I used to feel like I had to make up fake data sets (which I hate doing) to get good examples of independence since it's so rare in real data. I thought of two things I could do with real data to still teach the topic. One is this. I would tell students that independence means P(B|A)=P(B), without telling them that a consequence is P(A^B)=P(A)*P(B). Then I would give them some real data, but only marginal counts. I would then ask them to fill in the joint cell counts assuming that the factors are independent. They would have to play with the numbers and figure out how uniquely to make it work out right. We would then talk about the multiplication "rule" of independence. Then I would show them the real joint counts and ask whether they thought the factors were independent. They'd say no, and we'd talk about the fact that smoking rates are higher in the southeast than in the northeast, for example.
The other thing I do is this. I'd give them a smallish sample data set in which the numbers didn't produce exact independence but were "close", and again I'd ask them whether they thought the factors were independent. Many of them, going strictly by the numbers, would say no. Some others would say "almost" or "close". That would give us a chance to foreshadow the future idea of sampling variability, and how the population might have independence even though the sample doesn't fit the equations perfectly.
And that's it.
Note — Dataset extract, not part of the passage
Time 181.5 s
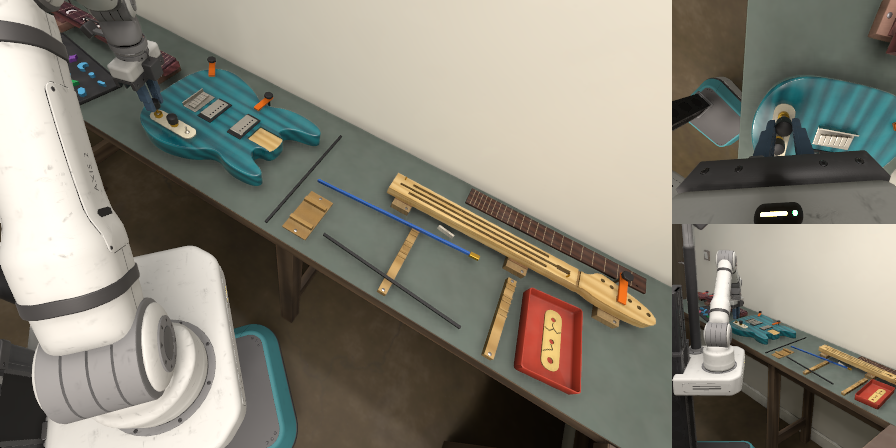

If I ever had a student who felt lost on the AP exam because we hadn't counted license plate permutations, she never told me about it.
(I have had success teaching probability this way myself and I do encourage other teachers to try it, especially if you feel a need to save time somewhere in the syllabus. But the person who knows a class best is always their own teacher, so you are the best judge of whether this approach will work for you and your students. If others have their preferred ways to teach probability, I expect I'm not alone in being interested in them sharing their strategies on the listserv.)